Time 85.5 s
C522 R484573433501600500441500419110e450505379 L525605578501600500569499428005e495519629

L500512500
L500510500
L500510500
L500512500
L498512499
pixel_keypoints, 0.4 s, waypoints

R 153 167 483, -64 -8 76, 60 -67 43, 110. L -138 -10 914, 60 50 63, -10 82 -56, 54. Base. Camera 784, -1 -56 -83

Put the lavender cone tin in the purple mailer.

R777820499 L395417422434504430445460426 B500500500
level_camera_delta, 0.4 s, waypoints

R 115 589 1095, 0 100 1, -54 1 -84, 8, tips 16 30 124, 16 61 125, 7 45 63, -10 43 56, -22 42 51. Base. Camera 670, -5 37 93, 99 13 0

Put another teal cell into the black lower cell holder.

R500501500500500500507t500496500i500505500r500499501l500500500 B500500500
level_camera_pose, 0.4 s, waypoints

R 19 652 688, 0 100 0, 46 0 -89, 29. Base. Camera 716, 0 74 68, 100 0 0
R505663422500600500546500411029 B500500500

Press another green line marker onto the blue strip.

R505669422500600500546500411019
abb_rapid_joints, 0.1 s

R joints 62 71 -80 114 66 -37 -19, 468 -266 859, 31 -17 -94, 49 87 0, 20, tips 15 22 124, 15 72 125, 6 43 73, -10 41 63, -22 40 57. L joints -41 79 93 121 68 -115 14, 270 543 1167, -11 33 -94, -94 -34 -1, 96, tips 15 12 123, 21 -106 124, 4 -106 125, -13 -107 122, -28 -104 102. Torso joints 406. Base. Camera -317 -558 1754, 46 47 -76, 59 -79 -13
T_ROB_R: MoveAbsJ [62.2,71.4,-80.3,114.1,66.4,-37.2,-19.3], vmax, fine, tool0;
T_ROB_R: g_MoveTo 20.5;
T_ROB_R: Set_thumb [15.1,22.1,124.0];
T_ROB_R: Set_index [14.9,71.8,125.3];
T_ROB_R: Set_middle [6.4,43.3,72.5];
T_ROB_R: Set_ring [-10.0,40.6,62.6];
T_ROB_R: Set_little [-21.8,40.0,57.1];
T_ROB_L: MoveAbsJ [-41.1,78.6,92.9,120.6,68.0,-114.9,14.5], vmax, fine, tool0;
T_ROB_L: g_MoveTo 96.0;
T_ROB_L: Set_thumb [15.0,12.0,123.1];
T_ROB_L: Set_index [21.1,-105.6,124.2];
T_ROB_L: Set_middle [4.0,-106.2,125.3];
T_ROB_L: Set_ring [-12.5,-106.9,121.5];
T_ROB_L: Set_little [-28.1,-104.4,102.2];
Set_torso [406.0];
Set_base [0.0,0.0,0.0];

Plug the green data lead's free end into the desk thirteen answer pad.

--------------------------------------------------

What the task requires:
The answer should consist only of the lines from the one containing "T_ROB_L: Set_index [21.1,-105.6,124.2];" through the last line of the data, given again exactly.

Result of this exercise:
T_ROB_L: Set_index [21.1,-105.6,124.2];
T_ROB_L: Set_middle [4.0,-106.2,125.3];
T_ROB_L: Set_ring [-12.5,-106.9,121.5];
T_ROB_L: Set_little [-28.1,-104.4,102.2];
Set_torso [406.0];
Set_base [0.0,0.0,0.0];

Plug the green data lead's free end into the desk thirteen answer pad.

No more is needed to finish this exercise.